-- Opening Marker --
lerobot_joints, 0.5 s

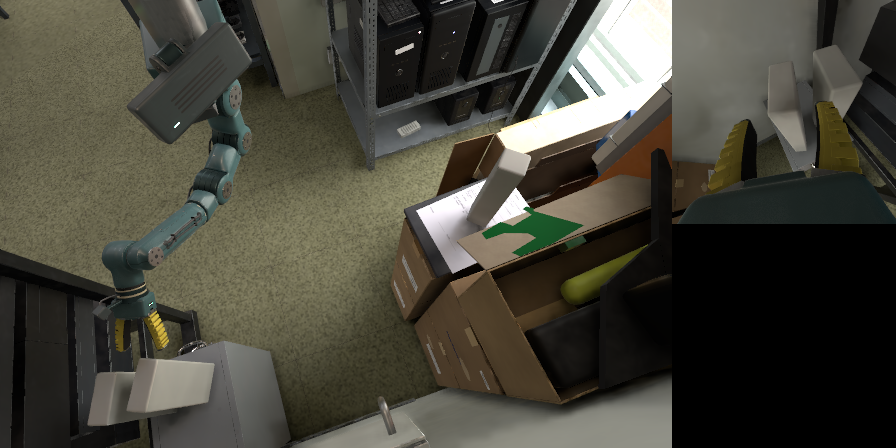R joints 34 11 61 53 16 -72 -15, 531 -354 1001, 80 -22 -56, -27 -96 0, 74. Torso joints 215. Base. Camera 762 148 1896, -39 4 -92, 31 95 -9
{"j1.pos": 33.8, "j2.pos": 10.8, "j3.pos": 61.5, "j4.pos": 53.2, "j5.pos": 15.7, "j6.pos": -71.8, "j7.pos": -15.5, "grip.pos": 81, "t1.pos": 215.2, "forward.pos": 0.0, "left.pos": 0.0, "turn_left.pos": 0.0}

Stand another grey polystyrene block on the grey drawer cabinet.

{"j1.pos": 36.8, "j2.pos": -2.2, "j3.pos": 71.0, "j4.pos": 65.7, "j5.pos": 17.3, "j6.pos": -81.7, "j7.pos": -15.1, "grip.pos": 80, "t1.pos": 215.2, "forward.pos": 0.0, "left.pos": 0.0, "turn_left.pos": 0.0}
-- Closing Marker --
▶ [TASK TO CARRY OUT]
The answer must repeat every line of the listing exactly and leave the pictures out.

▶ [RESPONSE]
lerobot_joints, 0.5 s

R joints 34 11 61 53 16 -72 -15, 531 -354 1001, 80 -22 -56, -27 -96 0, 74. Torso joints 215. Base. Camera 762 148 1896, -39 4 -92, 31 95 -9
{"j1.pos": 33.8, "j2.pos": 10.8, "j3.pos": 61.5, "j4.pos": 53.2, "j5.pos": 15.7, "j6.pos": -71.8, "j7.pos": -15.5, "grip.pos": 81, "t1.pos": 215.2, "forward.pos": 0.0, "left.pos": 0.0, "turn_left.pos": 0.0}

Stand another grey polystyrene block on the grey drawer cabinet.

{"j1.pos": 36.8, "j2.pos": -2.2, "j3.pos": 71.0, "j4.pos": 65.7, "j5.pos": 17.3, "j6.pos": -81.7, "j7.pos": -15.1, "grip.pos": 80, "t1.pos": 215.2, "forward.pos": 0.0, "left.pos": 0.0, "turn_left.pos": 0.0}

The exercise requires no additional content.